Keeping track of addresses was done manually by writing a comment every 16-instructions to remind oneself regularly of the address!

#define MEMSIZE  2048
unsigned int M[MEMSIZE] = {

     // Hexadecimal number entry, converted to integer and printed out in decimal
 
     // 0x0000 -----------------------------GET-TEXT----------------------------- 

        0x1B00,     // SET R11, 0x0000     memory buffer start
        0x0000,
        0x08A0,     // CALL Hexdump
        0x1000,     // SET R0, 0x0000
        0x0000,

After about a month of part-time hand assembly, a friend Frank Eggink, provided me with a customised version of TASM32 and a hex loader program, that made the whole process somewhat easier.
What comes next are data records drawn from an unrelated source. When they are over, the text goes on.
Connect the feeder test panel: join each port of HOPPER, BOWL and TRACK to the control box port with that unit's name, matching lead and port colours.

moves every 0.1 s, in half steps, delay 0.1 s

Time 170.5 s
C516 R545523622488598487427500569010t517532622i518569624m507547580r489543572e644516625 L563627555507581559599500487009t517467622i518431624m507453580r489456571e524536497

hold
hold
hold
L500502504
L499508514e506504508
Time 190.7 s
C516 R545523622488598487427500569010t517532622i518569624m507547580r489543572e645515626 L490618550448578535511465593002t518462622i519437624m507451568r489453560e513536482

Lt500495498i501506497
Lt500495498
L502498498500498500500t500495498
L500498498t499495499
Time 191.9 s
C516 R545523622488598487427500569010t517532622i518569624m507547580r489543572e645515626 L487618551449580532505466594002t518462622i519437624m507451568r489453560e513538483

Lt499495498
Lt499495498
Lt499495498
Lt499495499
    // 0x0070 ---------------------------PRINTHEX-------------------------------- 
        
    //  Prints out contents of R0 as a 4 digit hexadecimal number to the terminal 
    //  Leading zeroes are not suppressed
    //  R1 = Heximation Value
    //  R2 = digit 
    //  R3 = 0x30
    //  R4 = temporary storage for accumulator (Heximated value)
    //  R6 = temporary store for output character
        
        0x1200,     // SET R2, 0x0000
        0x0000,
        0x1300,     // SET R3, 0x0030
        0x0030,
                   
        0x1100,     // R1 = 4096
        0x1000,
        0x088C,     // CALL Heximate
        
        0x1100,     // R1 = 256
        0x0100,
        0x088C,     // CALL Heximate
        
        0x1100,     // R1 = 16
        0x0010,
        0x088C,     // CALL Heximate

        0x0A30,     // ADI 0x30 to make a number
        0x3600,     // Store in R6
        0x0B3A,     // SBI  0x3A  - is it bigger than ascii 9

     // 0x0080 ---------------------------------------------------------
        
        0x0284,     // BLT 0x84 -  Print decimal digit
        0x0A41,     // ADDI 0x41 - make it a hex digit 
        0x0C00,     // putchar R0
        0x0086,     // BRA CRLF

        0x2600,     // LD from R6
        0x0C00,     // putchar R0
        0x1000,     // SET R0, CR
        0x000D,
        
        0x0C00,     // putchar R0, CR
        0x0B03,     // SBI 0x03 Set R0, LF   
        0x0C00,     // putchar R0, LF
        0x0003,     // BRA START     
        
        
     // 0x008C ------------------------Heximate--------------------------------
      
        0xB100,     // SUB R1,     :Heximate 
        0x0290,     // BLT 0x90    
        0xE200,     // INC R2
        0x008C,     // BRA 0x08C

     // 0x0090 ---------------------------------------------------------    

        0x3400,     // Store R0 in R4   temporary store the remainder
        0x2200,     // MOV R2, R0  get the count from R2
        0x0A30,     // ADI 0x30 to make a number
        0x3600,     // ST R0, R6  - temporary save to R6
        
        0x0B3A,     // SBI  0x3A  - is it bigger than ascii 9
        0x0299,     // BLT 0x99 Print decimal digit
        0x0A41,     // ADI 0x41 - make it a hex digit 
        0x0C00,     // putchar R0

        0x009B,     // BRA 0x9B   Restore R0
        0x2600,     // Get R0 back from R6
        0x0C00,     // putchar R0 Print it as a decimal digit
        0x2400,     // Get R0 back from R4

        0xA100,     // ADD R1 adds DEC value to restore R0       
        0x1200,     // SET R2,0    Reset R2
        0x0000,
        0x0900,     // RET

monsonite · September 30, 2020, 10:32am

Ed - that was the initial plan, and as a means of gaining new experience in those 3 design areas.

jecel · September 30, 2020, 3:37pm

I think I have mentioned the ZPU before. Though it has a poor DMIPS/MHz ratio, I would seriously consider it as an option if I were building a TTL computer.

The only visible registers are the program counter and the stack pointer.